Singular as it was that Pearson should return without being summoned, when she turned and found that he mysteriously stood inside the threshold again, as if she had called him, she felt a great sense of relief.

“Pearson,” she faltered, “I am rather upset by certain things which Captain Palliser has said. I am afraid I do not understand.”

She looked at him helplessly, not knowing what more to say. She wished extremely that she could think of something definite.

The masterly finish of Pearson's reply lay in its neatly restrained hint of unobtrusively perceptive sympathy.

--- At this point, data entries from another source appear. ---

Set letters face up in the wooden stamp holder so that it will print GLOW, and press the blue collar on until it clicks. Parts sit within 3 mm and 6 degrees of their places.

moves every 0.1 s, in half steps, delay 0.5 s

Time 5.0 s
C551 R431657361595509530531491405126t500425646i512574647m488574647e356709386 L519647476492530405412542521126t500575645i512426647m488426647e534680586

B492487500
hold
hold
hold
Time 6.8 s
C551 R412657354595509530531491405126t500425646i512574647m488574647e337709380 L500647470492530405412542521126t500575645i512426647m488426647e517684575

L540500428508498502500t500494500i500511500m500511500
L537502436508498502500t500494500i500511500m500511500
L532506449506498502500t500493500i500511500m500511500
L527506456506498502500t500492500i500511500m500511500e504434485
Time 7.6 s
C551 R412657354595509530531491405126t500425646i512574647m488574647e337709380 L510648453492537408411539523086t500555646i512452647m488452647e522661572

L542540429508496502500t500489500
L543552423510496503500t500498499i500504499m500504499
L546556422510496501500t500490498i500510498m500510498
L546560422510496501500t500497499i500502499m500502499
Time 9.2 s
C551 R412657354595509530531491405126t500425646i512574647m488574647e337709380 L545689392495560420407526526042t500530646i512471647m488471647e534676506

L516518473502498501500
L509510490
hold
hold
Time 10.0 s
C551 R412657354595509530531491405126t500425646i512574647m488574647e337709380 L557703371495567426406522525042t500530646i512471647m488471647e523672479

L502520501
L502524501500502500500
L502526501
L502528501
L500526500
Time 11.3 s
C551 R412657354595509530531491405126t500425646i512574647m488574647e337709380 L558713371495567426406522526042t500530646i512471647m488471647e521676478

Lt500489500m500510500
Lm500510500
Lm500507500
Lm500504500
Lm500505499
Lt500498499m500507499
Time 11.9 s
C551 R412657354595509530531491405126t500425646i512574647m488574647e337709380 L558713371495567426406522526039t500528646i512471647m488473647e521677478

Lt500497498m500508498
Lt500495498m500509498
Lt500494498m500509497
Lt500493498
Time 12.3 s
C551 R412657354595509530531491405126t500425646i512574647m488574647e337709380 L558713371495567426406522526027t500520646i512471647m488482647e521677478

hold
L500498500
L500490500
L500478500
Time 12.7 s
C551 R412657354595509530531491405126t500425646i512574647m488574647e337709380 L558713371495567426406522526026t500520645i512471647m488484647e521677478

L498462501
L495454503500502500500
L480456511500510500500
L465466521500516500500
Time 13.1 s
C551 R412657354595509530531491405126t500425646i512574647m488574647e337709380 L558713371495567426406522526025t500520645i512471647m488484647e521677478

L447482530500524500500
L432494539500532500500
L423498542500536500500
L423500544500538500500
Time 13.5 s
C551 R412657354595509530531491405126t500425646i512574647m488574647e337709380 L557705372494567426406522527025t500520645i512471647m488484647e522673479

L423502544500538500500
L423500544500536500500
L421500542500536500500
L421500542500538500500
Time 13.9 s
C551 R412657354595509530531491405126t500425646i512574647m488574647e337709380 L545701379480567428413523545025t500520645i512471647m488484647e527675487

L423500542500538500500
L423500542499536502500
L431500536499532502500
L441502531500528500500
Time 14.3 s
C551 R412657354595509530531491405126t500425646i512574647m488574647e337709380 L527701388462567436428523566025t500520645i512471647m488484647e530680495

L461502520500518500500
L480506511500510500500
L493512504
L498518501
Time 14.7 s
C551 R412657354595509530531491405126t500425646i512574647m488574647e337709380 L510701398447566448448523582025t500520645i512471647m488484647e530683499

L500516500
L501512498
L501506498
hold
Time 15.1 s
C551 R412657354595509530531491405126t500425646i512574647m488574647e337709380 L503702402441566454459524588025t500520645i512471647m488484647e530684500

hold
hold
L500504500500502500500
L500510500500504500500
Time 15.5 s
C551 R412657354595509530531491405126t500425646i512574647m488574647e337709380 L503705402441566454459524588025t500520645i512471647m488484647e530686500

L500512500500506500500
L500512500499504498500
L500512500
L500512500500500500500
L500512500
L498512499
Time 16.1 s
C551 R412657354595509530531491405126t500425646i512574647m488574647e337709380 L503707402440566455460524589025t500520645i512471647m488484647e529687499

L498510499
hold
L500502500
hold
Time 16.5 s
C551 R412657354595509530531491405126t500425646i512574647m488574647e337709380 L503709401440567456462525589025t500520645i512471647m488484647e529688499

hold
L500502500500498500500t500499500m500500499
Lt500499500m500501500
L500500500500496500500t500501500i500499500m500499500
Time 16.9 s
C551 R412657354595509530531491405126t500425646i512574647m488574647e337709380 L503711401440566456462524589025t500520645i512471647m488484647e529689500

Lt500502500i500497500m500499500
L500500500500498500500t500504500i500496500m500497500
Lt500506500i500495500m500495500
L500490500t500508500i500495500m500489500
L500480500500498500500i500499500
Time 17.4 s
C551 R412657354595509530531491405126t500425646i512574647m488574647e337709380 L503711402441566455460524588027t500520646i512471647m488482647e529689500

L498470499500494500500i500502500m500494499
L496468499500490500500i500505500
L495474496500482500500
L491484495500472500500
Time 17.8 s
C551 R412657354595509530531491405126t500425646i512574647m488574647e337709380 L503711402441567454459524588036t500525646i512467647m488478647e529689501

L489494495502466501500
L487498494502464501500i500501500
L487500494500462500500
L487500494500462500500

“Yes, Miss. I was afraid so. Which is why I took the liberty of stepping into the room again. I myself do not understand, but of course I do not expect to. If I may be so bold as to say it, Miss, whatever we don't understand, we both understand Mr. Temple Barholm. My instructions were to remind you, Miss, that everything would be all right.”

Miss Alicia took up her letter from the table where she had laid it down.

“Thank you, Pearson,” she said, her forehead beginning to clear itself a little. “Of course, of course. I ought not to—He told me not to—get rattled,” she added with plaintive ingenuousness, “and I ought not to, above all things.”

“Yes, Miss. It is most important that you should not.”